The simplest (technologically speaking) GPS jammer could be any powerful transmitter in the 2.4GHz region. A slightly modified microwave oven would work perfectly. An unmodified microwave oven is already a significant source of interference to 2.4Ghz Bluetooth and WiFi communications while in use.
When handling jammer, is it troubled by no information? Whether it is because you do not know how much power left and do not know when to charge? It does not matter, there has been a display with a liquid crystal display jammers, the above will show the interference of the band, power and other information.
Whilst evading such jamming is easily possible and having an autopilot likewise, are they currently built into the available drones in a way that can not be overridden by a jamming system who’s manufacture has shall we say a not publicly known arrangement with the drone manufacturer?
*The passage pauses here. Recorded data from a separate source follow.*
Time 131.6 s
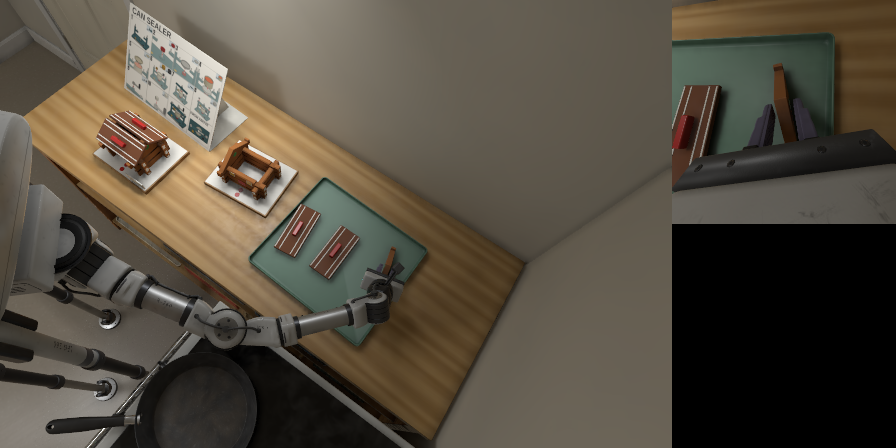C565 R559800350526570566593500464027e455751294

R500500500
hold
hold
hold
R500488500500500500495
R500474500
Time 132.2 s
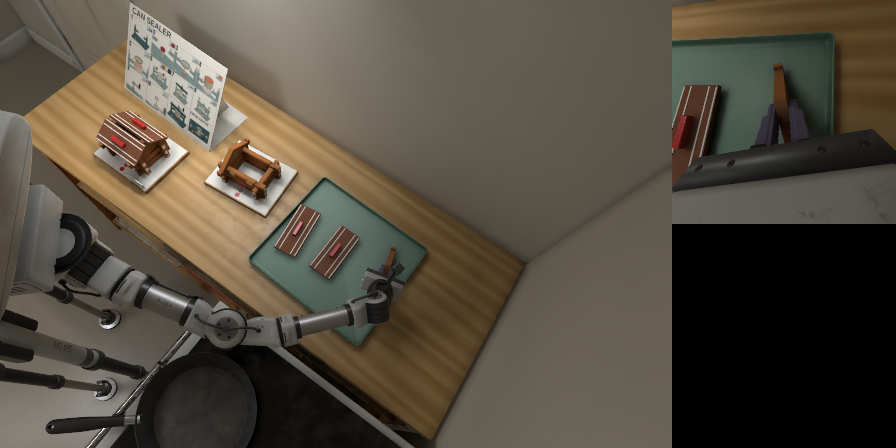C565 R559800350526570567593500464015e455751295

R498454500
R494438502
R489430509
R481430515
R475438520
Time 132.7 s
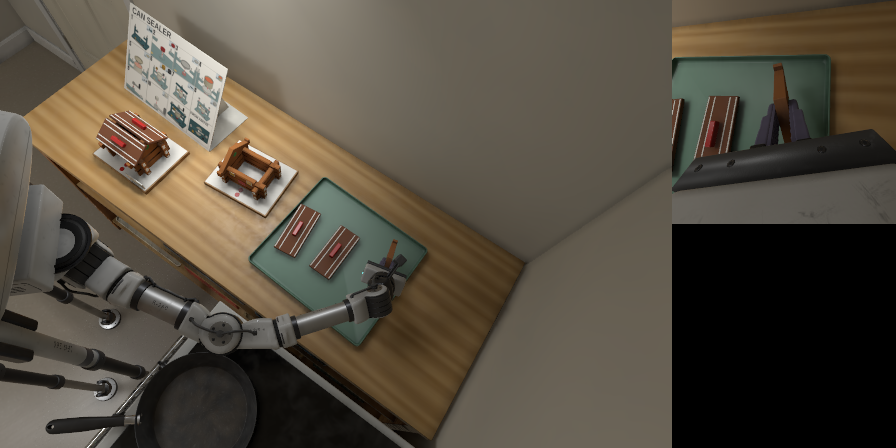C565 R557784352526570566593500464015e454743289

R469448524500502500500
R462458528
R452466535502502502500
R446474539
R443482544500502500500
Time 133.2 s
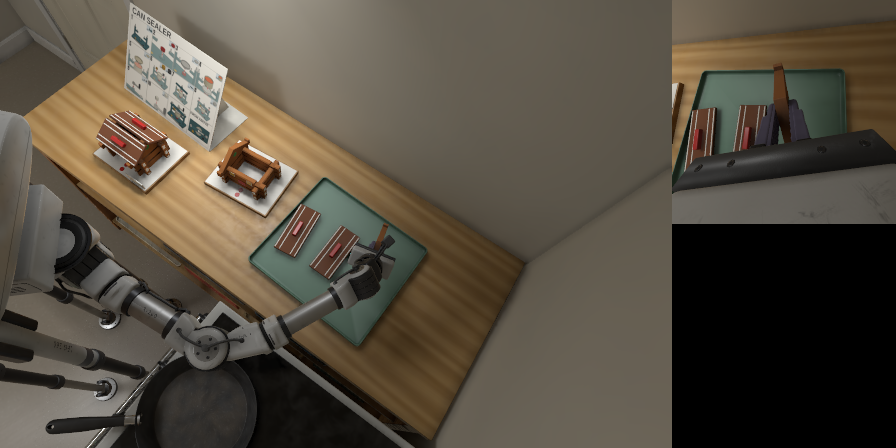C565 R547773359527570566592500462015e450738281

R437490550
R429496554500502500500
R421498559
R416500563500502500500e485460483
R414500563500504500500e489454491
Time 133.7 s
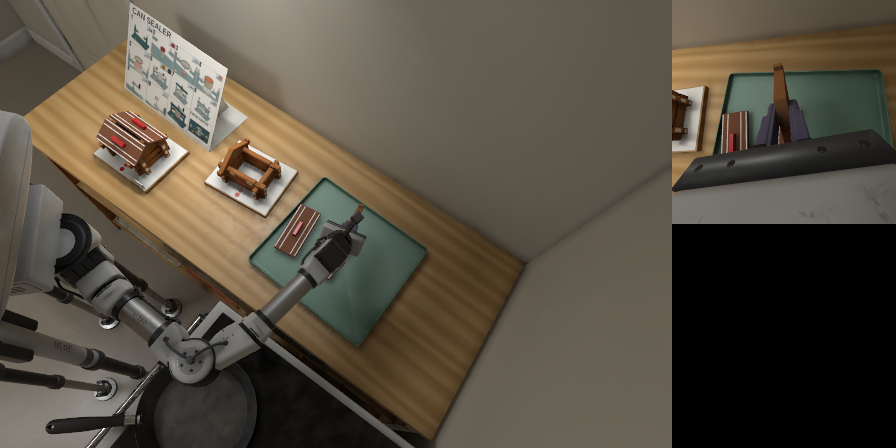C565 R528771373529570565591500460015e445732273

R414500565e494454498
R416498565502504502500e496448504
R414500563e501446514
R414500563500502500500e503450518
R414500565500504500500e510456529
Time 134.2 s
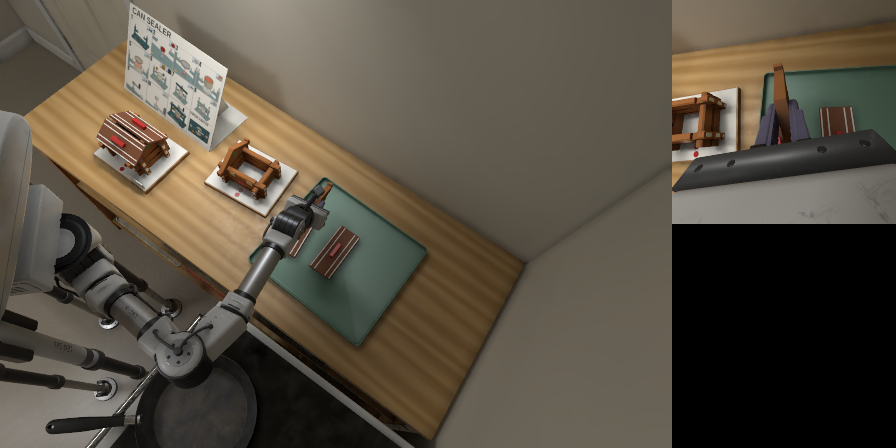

This can be done with the kind of Wi-Fi RF cell phone jammer that is sold to military and government groups. These Wi-Fi jammers will stop most, if not all, hobbyist, commercial and unsophisticated terrorist drones and cause them to return to where they launched with very little chance of doing much more than interfering with people’s Wi-Fi connection in the very near vicinity.
Simply pushing lots of CW power into the ether is the most inefficient method of jamming and rarely used because of this. More efficient is a tailored jamming system that is modulated in a way that causes problems in the demodulator of the receiver being jammed, usually by using a high peek pulse power at a critical frequency to the receiver demodulation. Even more efficient is to mess with the stages beyond the receiver such as sending valid modulation that mucks up the computer data processing.